The Discovery of America by the Turks
- First edition
- Author: Jorge Amado
- Original title: A Descoberta da América pelos Turcos
- Language: Portuguese
- Publisher: Editora Record
- Publication date: 1994
- Publication place: Brazil
- Published in English: 2012
- Media type: Print (Hardback & Paperback)
- Pages: 171 pp (first edition, paperback)
- ISBN: 85-01-04161-0 (first edition, paperback)
- OCLC: 30948862
- LC Class: PQ9697.A647 D47 1994

= The Discovery of America by the Turks =

1994 novel by Jorge Amado

The Discovery of America by the Turks (Portuguese: A Descoberta da América pelos Turcos) is a Brazilian Modernist novel. It was written by Jorge Amado in 1994 but not published in English until 2012. Amado tells how, in 1991, he was approached by an organization in Italy to write a story to celebrate the fifth centennial of the discovery of the American continent. This would be published in a book, together with stories by Norman Mailer and Carlos Fuentes, which would be handed out to passengers flying between Italy and Central, North and South America in 1992, the year of the fifth centennial. Amado submitted The Discovery of America by the Turks but the Italian book was never published, leaving Amado free to publish the 77-page story as a separate volume.

The novel itself was based on a chapter prepared and subsequently rejected by Amado for an earlier novel, Showdown. As a postscript to The Discovery of America by the Turks, his wife, Zélia Gattai, describes how she rescued the rejected manuscript from the trash can and saved it.

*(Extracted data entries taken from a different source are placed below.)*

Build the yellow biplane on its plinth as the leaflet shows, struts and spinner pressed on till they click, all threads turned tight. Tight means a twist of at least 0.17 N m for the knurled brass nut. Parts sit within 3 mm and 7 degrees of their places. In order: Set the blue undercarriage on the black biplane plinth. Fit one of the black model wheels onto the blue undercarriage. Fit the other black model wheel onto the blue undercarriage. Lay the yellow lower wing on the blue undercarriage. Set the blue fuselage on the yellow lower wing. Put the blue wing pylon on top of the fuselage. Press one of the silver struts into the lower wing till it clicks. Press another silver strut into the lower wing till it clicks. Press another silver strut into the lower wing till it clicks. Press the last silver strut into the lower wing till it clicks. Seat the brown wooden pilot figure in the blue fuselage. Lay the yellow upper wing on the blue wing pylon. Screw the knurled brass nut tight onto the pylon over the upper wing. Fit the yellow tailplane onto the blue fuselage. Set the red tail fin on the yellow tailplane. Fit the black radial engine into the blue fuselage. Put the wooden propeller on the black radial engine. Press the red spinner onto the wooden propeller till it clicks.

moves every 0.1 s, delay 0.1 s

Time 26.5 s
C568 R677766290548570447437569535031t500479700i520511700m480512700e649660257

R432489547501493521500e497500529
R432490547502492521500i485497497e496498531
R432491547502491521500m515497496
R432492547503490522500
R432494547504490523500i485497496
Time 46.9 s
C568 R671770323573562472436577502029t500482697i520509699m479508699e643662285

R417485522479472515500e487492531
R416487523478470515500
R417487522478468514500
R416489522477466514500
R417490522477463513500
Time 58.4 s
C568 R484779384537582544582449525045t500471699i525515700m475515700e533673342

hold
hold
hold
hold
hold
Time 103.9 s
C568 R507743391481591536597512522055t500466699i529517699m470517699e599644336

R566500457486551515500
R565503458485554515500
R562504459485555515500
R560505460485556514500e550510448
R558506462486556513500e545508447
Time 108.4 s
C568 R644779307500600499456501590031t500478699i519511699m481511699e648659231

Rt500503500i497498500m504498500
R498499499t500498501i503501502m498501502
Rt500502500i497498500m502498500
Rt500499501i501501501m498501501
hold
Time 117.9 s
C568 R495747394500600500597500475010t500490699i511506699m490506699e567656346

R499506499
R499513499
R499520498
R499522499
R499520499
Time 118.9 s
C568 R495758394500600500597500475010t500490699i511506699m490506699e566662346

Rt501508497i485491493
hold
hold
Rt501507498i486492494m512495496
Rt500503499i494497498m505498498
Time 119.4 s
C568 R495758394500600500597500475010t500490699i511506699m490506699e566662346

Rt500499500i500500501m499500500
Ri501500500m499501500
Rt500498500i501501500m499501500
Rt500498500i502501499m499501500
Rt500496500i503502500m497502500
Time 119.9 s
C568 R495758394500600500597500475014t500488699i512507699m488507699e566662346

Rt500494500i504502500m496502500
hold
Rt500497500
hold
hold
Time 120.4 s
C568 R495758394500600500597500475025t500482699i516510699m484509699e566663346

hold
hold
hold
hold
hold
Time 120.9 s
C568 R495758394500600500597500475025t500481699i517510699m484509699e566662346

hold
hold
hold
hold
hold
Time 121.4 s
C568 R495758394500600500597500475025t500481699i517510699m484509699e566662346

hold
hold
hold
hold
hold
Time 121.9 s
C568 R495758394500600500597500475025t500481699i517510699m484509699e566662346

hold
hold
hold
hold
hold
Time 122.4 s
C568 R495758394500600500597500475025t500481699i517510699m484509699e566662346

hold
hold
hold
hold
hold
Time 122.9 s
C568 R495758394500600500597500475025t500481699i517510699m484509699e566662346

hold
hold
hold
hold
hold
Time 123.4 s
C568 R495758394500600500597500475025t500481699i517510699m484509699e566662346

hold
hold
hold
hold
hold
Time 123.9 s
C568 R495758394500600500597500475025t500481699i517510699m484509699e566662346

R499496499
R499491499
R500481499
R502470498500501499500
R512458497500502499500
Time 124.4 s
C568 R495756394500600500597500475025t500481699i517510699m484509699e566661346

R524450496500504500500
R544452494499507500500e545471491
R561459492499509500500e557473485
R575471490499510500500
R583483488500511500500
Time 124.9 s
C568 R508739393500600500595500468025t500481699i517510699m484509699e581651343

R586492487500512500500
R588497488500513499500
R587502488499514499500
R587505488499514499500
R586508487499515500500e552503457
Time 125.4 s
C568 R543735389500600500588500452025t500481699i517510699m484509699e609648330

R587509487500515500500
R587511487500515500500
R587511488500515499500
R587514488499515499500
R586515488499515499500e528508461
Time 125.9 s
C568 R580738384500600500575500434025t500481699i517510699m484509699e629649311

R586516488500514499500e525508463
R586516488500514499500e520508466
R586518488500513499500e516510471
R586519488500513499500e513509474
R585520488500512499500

The two leading characters of the book are, in fact, from Syria and Lebanon. The word Turk was used generically in Brazil to refer to Arabs. According to Amado this stemmed from the fact that the earliest arrivals to Brazil from the Middle East carried papers issued by the Ottoman Empire. Raduan Murad and Jamil Bichara arrived in Brazil on the same ship in 1903 and maintained a friendship even though Raduan remained near the Bahia coast at Itabuna, a thriving cocoa center, while Jamil headed inland to work first as a cocoa buyer and then to operate a small store. The story revolves around the attempts of Raduan to persuade his friend to marry the unattractive daughter of another friend, Ibrahim, with a share of Ibrahim's store as the reward.
In a foreword to the novel, José Saramago describes it as a "Brazilian picaresque", where people "think only of fornicating, of piling up money and lovers, and of drinking bouts".